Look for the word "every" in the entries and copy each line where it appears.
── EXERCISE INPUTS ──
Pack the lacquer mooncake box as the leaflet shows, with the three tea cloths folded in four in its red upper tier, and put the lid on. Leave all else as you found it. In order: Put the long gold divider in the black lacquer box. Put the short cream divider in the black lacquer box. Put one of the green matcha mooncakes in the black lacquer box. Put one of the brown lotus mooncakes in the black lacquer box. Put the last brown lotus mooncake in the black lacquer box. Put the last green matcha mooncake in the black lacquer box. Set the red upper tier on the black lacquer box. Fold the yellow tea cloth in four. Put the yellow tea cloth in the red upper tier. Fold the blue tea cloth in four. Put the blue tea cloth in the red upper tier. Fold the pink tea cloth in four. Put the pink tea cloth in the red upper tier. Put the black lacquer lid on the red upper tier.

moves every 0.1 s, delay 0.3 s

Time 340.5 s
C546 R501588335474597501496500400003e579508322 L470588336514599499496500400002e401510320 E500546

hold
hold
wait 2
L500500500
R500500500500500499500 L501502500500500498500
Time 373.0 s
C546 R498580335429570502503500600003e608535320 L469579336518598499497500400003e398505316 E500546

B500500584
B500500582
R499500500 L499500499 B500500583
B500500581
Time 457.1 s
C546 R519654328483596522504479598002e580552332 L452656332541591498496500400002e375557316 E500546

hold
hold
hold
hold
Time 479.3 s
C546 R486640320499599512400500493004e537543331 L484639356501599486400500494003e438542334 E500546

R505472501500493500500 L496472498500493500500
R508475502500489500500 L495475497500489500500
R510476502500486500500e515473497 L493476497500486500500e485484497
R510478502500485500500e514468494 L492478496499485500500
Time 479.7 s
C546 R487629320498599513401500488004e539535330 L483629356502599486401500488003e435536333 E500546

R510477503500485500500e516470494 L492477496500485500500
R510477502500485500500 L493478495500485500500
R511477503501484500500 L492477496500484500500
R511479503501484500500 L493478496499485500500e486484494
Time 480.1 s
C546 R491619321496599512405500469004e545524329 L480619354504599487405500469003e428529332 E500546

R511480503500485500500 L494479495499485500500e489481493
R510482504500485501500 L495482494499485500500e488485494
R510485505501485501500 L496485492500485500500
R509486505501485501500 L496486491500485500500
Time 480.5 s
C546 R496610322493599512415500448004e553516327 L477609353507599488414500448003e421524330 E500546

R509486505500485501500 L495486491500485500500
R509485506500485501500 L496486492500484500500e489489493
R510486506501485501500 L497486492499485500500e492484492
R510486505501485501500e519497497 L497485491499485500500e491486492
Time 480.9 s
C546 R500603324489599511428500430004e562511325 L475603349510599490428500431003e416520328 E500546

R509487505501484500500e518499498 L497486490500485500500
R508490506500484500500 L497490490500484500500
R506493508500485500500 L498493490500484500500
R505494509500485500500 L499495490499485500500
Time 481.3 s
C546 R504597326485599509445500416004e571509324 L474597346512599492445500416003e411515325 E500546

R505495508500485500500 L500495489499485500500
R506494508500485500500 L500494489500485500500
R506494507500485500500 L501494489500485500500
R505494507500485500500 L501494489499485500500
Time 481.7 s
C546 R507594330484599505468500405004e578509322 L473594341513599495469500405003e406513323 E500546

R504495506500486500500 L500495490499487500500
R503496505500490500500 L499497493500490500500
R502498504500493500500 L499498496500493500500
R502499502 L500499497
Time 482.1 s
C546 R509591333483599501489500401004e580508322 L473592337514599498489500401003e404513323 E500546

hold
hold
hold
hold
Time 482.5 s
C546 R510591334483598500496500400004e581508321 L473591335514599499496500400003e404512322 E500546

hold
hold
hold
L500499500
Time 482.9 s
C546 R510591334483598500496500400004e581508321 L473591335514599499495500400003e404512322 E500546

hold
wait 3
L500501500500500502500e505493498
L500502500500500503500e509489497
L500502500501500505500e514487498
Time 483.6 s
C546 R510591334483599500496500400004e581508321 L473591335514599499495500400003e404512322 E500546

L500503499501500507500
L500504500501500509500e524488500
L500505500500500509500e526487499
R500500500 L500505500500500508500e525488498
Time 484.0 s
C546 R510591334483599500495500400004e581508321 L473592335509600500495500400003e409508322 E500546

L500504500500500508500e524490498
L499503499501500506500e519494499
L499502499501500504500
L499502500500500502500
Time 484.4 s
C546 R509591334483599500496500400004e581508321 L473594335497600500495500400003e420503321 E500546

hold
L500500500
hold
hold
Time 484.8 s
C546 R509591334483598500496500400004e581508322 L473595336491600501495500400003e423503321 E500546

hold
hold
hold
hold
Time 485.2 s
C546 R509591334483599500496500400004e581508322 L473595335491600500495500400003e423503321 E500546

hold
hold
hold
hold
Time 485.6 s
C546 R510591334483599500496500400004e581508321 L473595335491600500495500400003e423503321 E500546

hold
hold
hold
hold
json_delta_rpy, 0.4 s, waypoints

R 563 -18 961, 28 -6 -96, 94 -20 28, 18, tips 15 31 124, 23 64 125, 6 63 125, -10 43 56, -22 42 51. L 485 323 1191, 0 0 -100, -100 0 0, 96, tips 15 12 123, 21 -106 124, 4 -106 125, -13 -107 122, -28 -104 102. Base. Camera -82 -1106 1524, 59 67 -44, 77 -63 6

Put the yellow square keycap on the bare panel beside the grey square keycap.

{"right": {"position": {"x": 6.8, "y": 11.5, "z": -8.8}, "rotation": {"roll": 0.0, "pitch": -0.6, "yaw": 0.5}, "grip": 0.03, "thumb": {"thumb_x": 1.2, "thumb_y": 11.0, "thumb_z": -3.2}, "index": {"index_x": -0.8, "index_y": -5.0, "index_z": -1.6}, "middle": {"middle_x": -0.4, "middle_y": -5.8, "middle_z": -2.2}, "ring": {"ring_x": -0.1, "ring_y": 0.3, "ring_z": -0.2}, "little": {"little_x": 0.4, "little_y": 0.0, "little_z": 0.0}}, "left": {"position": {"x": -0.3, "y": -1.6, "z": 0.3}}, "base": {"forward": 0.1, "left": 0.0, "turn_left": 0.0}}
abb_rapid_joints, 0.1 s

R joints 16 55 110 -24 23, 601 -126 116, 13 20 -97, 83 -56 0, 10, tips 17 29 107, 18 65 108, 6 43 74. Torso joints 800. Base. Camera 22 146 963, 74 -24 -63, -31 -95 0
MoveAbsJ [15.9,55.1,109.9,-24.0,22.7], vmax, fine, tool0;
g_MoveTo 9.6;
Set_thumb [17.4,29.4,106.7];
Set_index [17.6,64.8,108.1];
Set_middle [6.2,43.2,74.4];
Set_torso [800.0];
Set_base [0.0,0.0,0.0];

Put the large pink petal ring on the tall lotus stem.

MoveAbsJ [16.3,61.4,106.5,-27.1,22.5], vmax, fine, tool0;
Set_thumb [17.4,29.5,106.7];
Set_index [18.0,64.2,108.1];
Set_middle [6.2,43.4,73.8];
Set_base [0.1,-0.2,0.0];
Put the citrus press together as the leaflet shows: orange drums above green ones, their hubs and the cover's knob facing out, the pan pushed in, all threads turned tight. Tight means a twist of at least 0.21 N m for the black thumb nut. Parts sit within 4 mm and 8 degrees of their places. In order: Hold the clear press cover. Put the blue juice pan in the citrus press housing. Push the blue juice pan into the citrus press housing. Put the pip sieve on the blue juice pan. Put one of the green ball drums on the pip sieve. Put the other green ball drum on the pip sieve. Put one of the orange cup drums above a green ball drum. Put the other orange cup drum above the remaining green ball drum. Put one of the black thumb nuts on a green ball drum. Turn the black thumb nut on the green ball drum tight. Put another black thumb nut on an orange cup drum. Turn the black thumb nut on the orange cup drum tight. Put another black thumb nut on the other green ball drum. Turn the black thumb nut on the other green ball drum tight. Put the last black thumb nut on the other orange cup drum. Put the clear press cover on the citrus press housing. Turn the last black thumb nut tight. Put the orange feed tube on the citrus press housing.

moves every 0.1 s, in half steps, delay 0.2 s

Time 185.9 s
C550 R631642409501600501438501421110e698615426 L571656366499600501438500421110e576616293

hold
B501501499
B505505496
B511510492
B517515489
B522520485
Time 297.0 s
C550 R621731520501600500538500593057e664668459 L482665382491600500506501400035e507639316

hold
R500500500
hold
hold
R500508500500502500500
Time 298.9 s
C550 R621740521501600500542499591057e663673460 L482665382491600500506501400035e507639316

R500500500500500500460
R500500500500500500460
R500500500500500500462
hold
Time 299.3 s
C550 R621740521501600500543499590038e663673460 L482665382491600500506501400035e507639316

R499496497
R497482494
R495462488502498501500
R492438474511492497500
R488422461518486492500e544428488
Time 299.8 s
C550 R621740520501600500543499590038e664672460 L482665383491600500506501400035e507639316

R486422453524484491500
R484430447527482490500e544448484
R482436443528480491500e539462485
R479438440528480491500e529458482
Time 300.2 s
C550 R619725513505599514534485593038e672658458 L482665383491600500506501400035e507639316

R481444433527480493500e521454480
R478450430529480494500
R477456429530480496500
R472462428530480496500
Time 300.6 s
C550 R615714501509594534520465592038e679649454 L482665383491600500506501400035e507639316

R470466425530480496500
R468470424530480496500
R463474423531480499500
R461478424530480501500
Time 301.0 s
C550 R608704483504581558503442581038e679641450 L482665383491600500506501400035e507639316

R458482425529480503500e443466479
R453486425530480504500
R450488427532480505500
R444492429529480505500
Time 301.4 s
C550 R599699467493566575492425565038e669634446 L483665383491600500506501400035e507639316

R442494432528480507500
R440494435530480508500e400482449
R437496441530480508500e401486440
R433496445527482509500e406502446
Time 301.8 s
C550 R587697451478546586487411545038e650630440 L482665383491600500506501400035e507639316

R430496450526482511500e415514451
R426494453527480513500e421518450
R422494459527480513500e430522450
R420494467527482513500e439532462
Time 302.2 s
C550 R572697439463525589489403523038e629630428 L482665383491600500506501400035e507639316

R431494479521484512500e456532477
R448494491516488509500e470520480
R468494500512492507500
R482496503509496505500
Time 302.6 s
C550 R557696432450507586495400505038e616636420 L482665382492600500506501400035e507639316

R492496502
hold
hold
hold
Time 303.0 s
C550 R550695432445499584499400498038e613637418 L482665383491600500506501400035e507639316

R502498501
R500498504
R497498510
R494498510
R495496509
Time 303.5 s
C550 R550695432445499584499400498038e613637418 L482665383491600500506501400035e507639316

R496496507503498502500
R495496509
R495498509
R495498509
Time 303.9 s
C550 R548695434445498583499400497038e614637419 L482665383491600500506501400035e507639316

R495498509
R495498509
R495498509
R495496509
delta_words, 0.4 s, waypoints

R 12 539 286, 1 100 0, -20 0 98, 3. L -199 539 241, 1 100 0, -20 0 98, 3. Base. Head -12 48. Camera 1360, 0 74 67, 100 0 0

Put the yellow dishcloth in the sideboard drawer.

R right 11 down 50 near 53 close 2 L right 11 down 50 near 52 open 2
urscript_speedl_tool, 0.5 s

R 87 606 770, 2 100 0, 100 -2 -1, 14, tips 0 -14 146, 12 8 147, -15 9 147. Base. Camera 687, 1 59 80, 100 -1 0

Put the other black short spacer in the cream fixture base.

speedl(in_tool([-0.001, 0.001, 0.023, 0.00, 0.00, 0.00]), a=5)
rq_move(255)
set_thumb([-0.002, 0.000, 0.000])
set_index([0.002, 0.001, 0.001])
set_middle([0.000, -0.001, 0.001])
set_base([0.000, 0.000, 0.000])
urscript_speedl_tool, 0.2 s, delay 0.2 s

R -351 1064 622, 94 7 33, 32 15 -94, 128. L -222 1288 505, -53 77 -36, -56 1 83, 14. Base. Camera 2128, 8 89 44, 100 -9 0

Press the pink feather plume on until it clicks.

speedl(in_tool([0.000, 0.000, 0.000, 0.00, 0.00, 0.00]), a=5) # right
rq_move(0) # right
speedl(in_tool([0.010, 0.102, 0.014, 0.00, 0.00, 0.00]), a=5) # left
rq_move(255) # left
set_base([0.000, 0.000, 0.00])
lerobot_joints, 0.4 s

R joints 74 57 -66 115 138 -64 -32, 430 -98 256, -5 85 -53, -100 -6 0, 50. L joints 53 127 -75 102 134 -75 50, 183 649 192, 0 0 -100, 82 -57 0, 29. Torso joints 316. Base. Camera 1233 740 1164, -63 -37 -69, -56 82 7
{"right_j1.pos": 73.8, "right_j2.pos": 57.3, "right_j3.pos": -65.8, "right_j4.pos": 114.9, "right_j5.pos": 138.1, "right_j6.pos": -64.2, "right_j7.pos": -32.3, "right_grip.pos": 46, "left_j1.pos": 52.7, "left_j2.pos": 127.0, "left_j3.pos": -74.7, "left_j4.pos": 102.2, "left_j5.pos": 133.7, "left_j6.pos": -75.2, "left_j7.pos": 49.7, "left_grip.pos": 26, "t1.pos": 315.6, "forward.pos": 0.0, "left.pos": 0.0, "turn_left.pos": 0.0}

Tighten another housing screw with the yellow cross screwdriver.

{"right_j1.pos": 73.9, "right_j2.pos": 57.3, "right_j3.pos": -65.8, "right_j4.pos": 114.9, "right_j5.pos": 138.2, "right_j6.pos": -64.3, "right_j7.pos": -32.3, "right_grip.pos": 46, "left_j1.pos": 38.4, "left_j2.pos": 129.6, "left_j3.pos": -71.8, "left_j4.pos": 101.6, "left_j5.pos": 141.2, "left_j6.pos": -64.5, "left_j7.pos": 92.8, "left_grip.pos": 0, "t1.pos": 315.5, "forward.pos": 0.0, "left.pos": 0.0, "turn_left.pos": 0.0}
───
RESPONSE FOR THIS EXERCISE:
moves every 0.1 s, delay 0.3 s
moves every 0.1 s, in half steps, delay 0.2 s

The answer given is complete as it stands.